RE: Comments on: Access Control for Cross-site Requests

Hi Mark,

Seem to be running into you a lot lately. Just one question...

Mark Nottingham wrote:
> On 02/01/2008, at 1:00 AM, Ian Hickson wrote:
> > On Mon, 31 Dec 2007, Close, Tyler J. wrote:
> >>
> >> 1. Browser detects a cross-domain request
> >> 2. Browser sends GET request to /1234567890/Referer-Root
> >> 3. If server responds with a 200:
> >>    - let through the cross-domain request, but include a
> Referer-Root
> >> header. The value of the Referer-Root header is the relative URL /,
> >> resolved against the URL of the page that produced the
> request. HTTP
> >> caching mechanisms should be used on the GET request of step 2.
> >> 4. If the server does not respond with a 200, reject the
> cross-domain
> >> request.
> >
> > This is a very dangerous design. It requires authors to be able to
> > guarentee that every resource across their entire server is
> capable of
> > handling cross-domain requests safely. Security features with the
> > potential damage of cross-site attacks need to default to a safe
> > state on
> > a per-resource basis, IMHO.
>
> Agreed. Some sort of map of the server is needed with this approach.

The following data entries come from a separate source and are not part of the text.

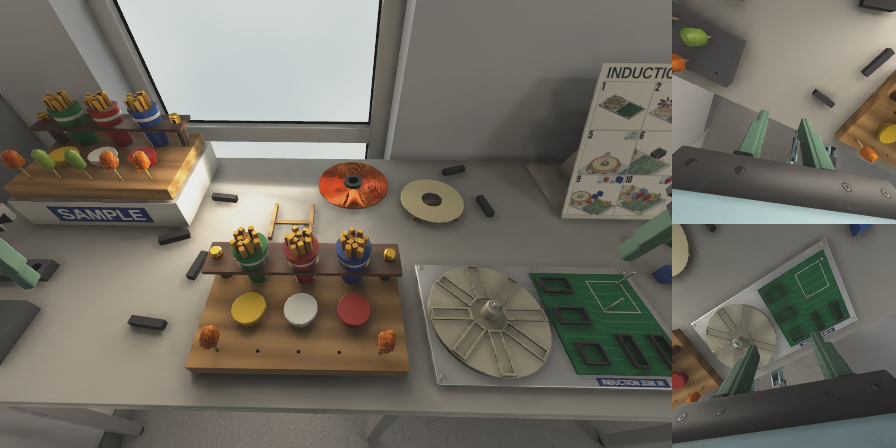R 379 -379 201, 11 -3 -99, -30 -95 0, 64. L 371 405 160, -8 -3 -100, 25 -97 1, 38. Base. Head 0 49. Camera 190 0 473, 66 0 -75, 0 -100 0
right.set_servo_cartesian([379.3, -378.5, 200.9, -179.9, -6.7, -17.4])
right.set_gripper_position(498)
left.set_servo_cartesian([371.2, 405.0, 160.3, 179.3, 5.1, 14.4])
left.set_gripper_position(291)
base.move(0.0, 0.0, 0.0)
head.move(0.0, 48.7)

The above comment leaves me with the impression that you too think the client should be enforcing the server's access control policy. I just find this a really strange position. Ian seems to support this view with the perspective that client developers will deploy better software faster than server developers. Is that also your rationale?

Please keep in mind that a positive response to the GET request of step 2 just means that the server admin is saying: "Yes, I've setup some server-side software to control cross-domain requests". It doesn't mean: "I'm blindly letting through all cross-domain requests, my users be damned!", as some seem to be implying.